Open tyler-suard-parker opened 1 week ago

tyler-suard-parker commented 1 week ago

Is your feature request related to a problem? Please describe. Right now, when we visualize the evaluations, it is not easy to understand the results. For example the result of visualizing in this notebook promptflow\examples\flex-flows\chat-async-stream\chat-stream-with-async-flex-flow.ipynb looks like this:

image

It is not easy to see which evals failed and which succeeded, or a proportion of successes vs failures.

Describe the solution you'd like It would be nice to have a clearer visualization for the evaluations, because their purpose is different from the traces. For an evaluation we usually just want a simple pass/fail, whereas with a trace we want the full details. Here is an example:

eval report.zip

zhengfeiwang commented 1 week ago

Thank you for your suggestion! Add screenshot of your example below:

image

@tyler-suard-parker one thing I'd like to confirm: in which step you get the above trace UI page? I see there are two runs in the url, so I guess you are getting this from the line pf.visualize([base_run, eval_run])?

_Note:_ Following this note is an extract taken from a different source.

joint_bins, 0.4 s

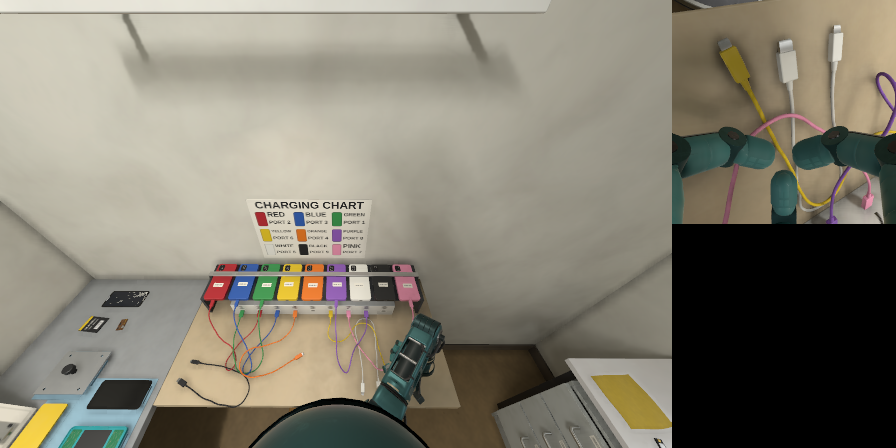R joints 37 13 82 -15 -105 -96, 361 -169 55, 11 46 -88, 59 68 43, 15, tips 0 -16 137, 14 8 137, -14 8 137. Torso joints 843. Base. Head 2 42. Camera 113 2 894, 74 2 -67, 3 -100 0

If so, how about changing it to pf.visualize(base_run) and see if it looks better? The evaluation run's result will be appended to the corresponding line - maybe we should update our notebook there, pf.visualize is something different before and switch to leverage trace UI recently

tyler-suard-parker commented 1 week ago

Yes, I am getting this during the line pf.visualize([base_run, eval_run]). I will try using pf.visualize(base_run) and let you know what happens.

I'm glad you like my suggestion, note that you can click on each question to expand it. Having the traces like you already have is nice, and it would be helpful to have some kind of quick summary I can look at just to make sure all my evaluations came out ok. For example, a bar chart for each input-output pair showing correctness, etc. and you can get an explanation if you click on a bar.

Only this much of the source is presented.